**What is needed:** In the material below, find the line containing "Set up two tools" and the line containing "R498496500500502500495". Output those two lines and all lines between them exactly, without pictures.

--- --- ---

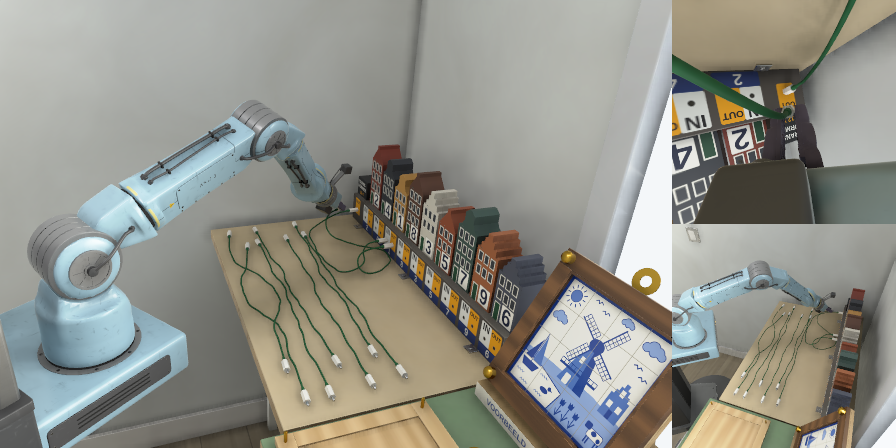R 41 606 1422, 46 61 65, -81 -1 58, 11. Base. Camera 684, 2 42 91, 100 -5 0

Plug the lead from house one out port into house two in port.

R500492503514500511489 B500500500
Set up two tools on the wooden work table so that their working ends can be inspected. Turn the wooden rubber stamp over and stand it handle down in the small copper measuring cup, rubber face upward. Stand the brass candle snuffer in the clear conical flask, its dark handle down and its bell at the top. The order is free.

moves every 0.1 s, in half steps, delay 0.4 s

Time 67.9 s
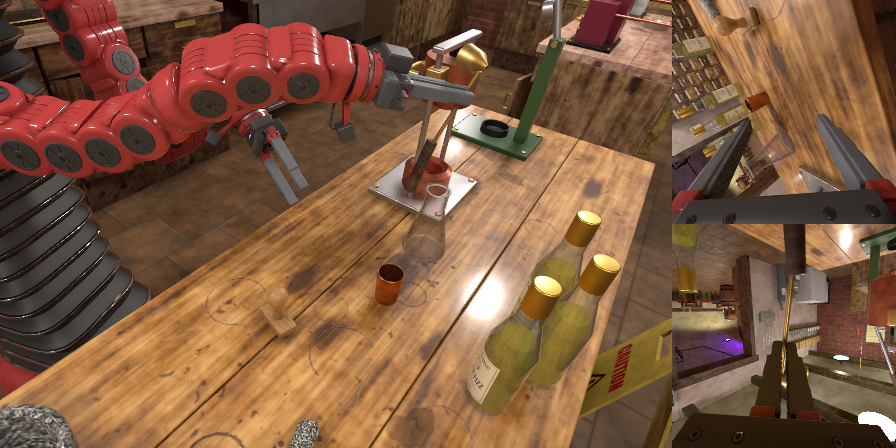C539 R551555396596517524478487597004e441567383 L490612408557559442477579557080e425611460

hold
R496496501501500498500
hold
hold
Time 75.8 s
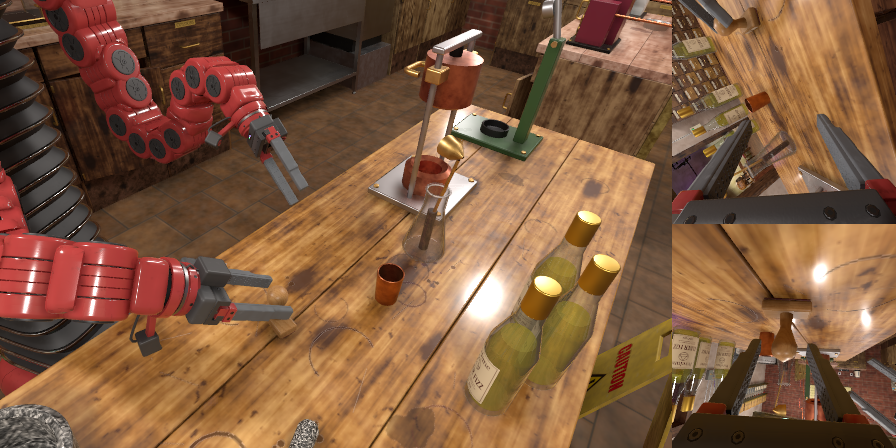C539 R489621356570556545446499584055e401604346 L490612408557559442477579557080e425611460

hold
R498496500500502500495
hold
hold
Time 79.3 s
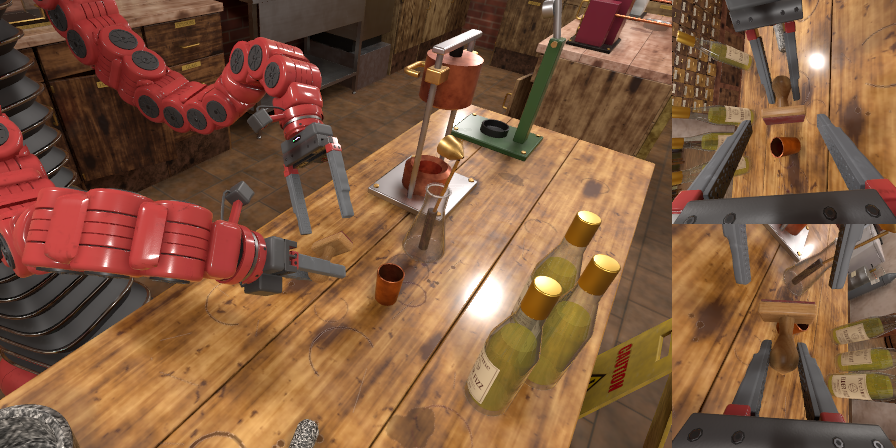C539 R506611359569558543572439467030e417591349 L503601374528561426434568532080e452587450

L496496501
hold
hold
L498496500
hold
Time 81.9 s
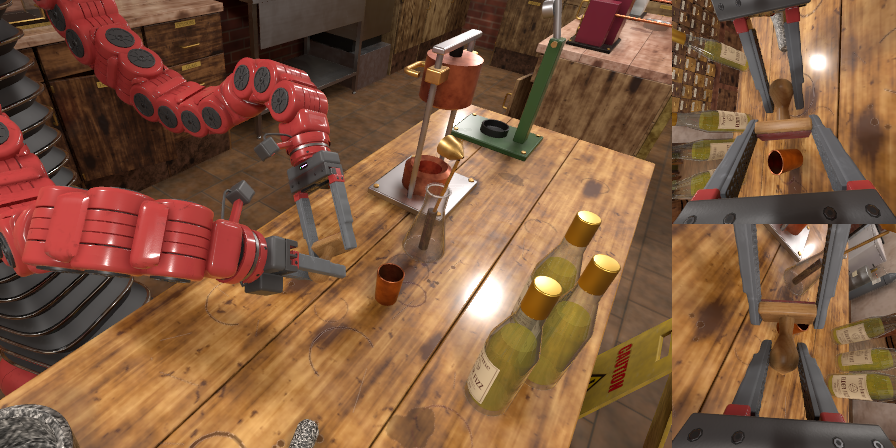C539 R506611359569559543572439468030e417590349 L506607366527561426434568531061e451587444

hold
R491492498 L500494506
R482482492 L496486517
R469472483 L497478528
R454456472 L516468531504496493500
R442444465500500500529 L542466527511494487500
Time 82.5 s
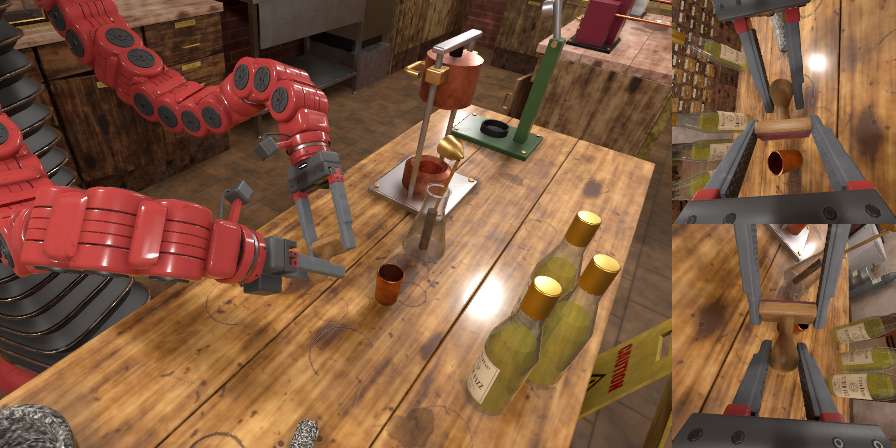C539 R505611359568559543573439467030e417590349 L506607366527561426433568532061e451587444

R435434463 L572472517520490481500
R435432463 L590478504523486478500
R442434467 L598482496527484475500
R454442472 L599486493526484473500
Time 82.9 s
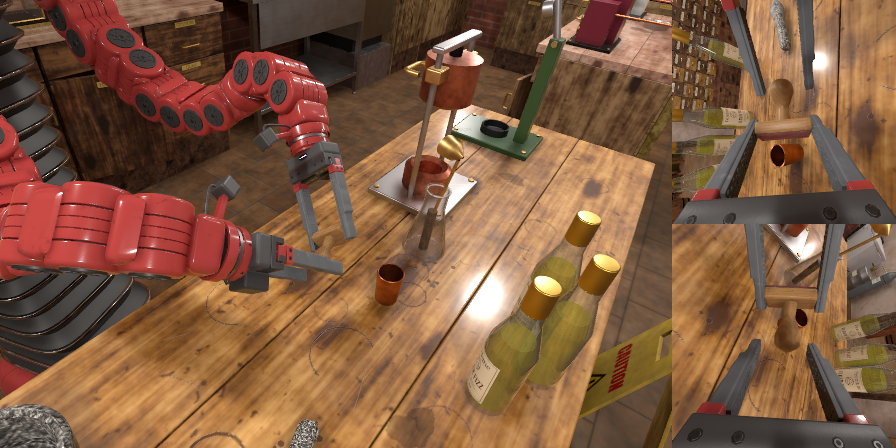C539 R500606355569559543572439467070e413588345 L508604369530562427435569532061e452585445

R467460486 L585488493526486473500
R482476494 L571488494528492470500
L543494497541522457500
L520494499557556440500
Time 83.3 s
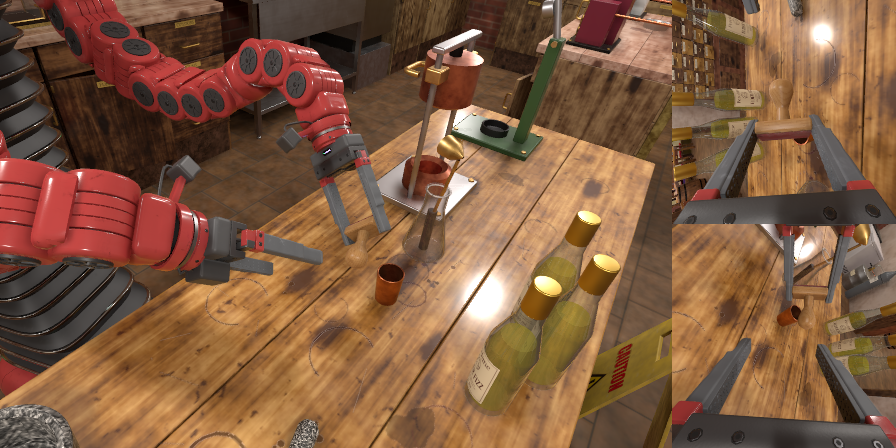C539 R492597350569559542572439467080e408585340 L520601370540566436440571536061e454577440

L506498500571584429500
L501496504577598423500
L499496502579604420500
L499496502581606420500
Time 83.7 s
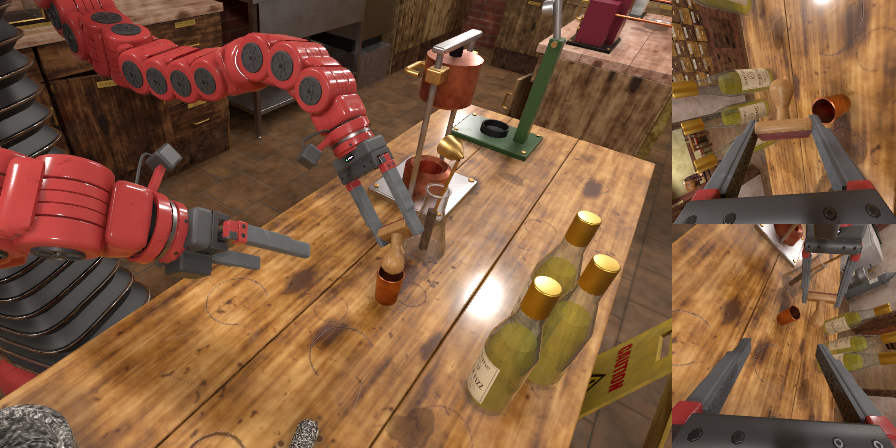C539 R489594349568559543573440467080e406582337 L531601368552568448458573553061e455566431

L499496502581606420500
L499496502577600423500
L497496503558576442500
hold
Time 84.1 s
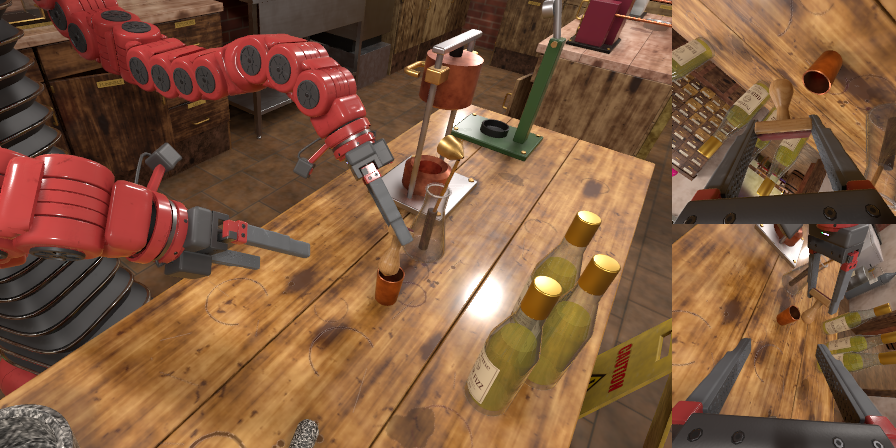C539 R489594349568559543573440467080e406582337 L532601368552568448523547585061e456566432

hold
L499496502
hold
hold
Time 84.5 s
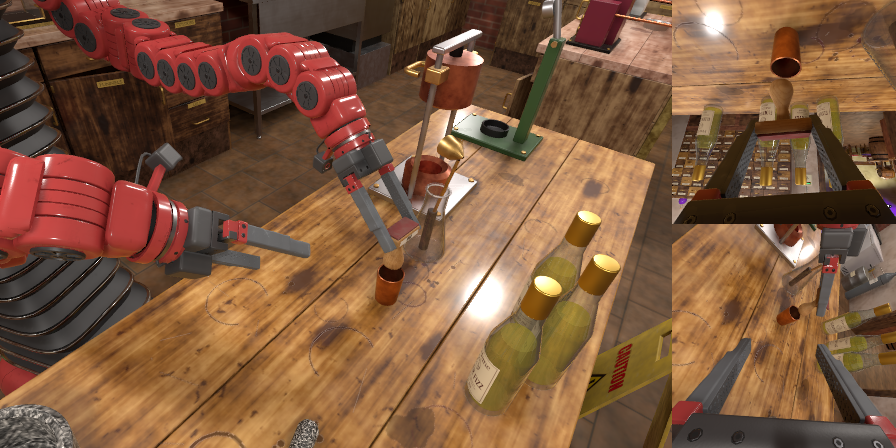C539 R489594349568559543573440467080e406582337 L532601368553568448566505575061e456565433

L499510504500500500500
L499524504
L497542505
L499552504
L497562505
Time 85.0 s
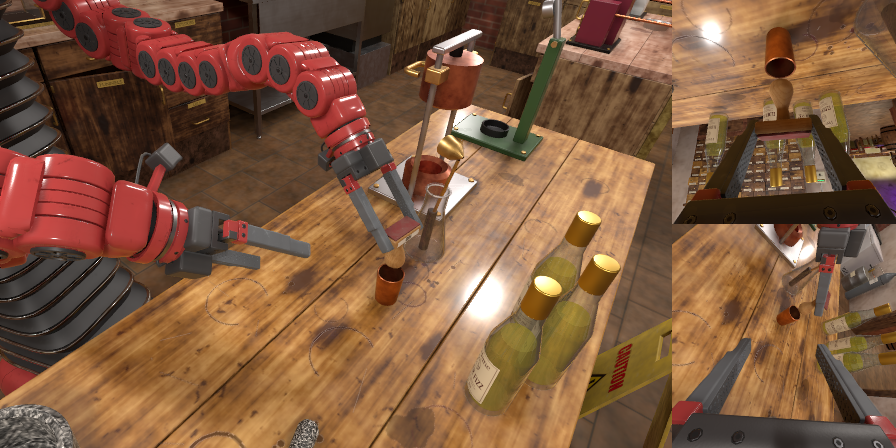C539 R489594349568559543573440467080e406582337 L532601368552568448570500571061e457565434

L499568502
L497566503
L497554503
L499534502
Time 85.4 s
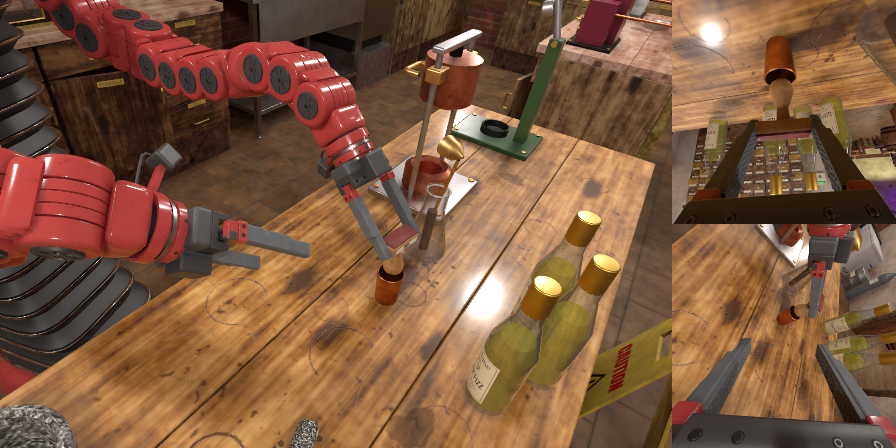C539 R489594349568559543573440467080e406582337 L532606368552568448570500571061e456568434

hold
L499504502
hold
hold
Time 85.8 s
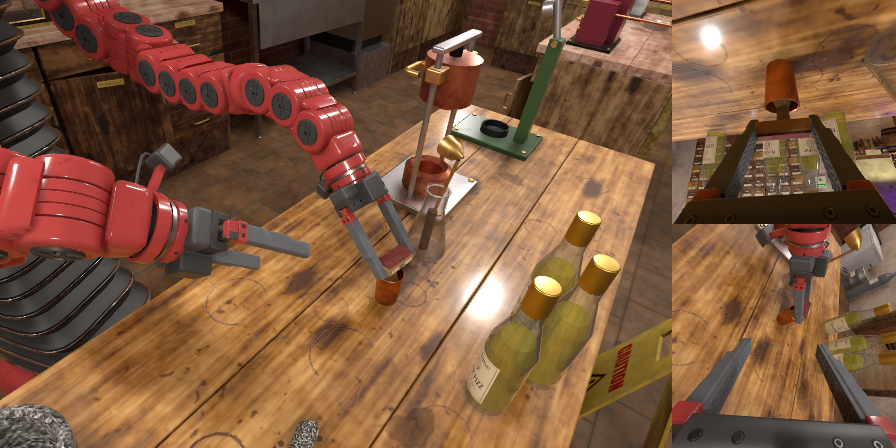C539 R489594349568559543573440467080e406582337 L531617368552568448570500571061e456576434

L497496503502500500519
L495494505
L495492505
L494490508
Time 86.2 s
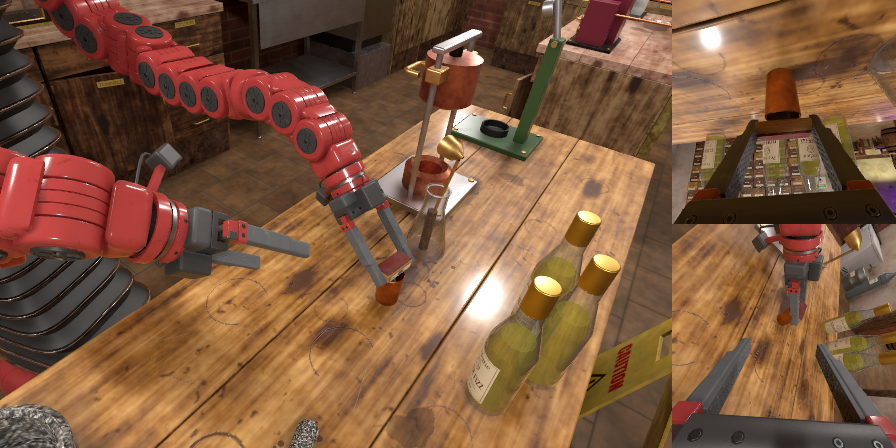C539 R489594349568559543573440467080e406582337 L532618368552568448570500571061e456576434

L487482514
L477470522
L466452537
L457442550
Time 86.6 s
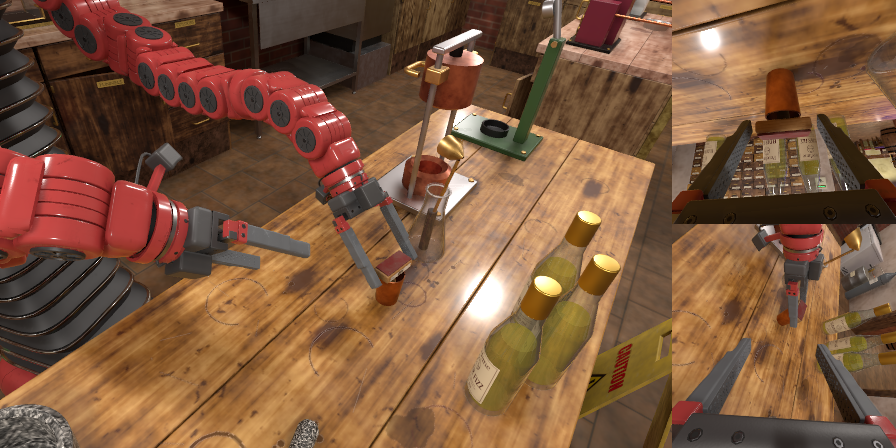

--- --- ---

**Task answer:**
Set up two tools on the wooden work table so that their working ends can be inspected. Turn the wooden rubber stamp over and stand it handle down in the small copper measuring cup, rubber face upward. Stand the brass candle snuffer in the clear conical flask, its dark handle down and its bell at the top. The order is free.

moves every 0.1 s, in half steps, delay 0.4 s

Time 67.9 s
C539 R551555396596517524478487597004e441567383 L490612408557559442477579557080e425611460

hold
R496496501501500498500
hold
hold
Time 75.8 s
C539 R489621356570556545446499584055e401604346 L490612408557559442477579557080e425611460

hold
R498496500500502500495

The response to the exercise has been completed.